Russian olive is a thorny shrub or small tree growing up to 35 feet tall. This tree is easily recognized by the silvery, scaly underside of the leaves and the slightly thorny stems. Leaves are alternate and ½ inch wide. Small, yellowish flowers or hard green to yellow fruits are abundant and occur on clusters near the stems in the spring and in the summer. Russian olive can form a dense shrub layer which displaces native species and closes open areas.
Russian olive trees are a hardy deciduous shrub or small tree. The spreading branches form into a dense rounded crown. It has thick bark that comes off in narrow, elongated, fibrous strips. They also have dry, olive-like hard seeds that will remain viable in the soil for up to 3 years.
Russian olive will invade old fields, woodland edges, river banks and other disturbed areas.
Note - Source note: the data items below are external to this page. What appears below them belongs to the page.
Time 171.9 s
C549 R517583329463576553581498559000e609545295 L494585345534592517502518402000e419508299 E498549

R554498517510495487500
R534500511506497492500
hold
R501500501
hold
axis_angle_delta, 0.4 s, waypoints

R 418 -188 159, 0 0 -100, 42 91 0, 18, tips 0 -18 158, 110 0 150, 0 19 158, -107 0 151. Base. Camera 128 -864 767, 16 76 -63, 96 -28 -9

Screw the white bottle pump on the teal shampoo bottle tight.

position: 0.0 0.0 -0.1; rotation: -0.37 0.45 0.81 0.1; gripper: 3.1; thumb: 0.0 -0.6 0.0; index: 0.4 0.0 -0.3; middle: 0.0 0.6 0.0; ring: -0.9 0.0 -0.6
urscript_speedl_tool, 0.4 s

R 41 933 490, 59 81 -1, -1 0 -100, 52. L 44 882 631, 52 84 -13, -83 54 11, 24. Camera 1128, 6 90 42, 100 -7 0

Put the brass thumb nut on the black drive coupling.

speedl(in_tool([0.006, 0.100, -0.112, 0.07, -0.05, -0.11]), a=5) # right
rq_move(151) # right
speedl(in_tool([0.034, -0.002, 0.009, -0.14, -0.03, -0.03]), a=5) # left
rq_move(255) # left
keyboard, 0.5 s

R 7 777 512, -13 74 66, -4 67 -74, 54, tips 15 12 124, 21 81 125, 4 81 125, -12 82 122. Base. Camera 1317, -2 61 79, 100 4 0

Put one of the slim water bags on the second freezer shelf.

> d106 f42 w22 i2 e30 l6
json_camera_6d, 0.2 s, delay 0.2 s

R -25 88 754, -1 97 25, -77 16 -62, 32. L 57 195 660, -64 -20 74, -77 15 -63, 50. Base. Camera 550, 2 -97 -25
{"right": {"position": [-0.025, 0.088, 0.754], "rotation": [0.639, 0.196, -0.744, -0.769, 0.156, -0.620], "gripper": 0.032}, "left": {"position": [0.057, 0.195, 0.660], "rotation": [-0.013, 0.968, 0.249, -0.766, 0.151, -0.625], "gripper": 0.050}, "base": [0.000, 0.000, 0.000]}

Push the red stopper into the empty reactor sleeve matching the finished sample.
There are herbicides and other control methods that commonly control Russian olive. Often dormant applications using cut-stump treatments are more effective. Foliar treatments are difficult due to the size of trees, and are often done on regrowth of cut trees.For more information on these herbicides and other control methods contact the Weed and Pest office.
Russian olive trees were mainly planted for wildlife habitat, mine reclamation and shelterbelts. In Crook County it is up to the landowner if they want to remove Russian olive. Many people use the wood for making furniture and other items.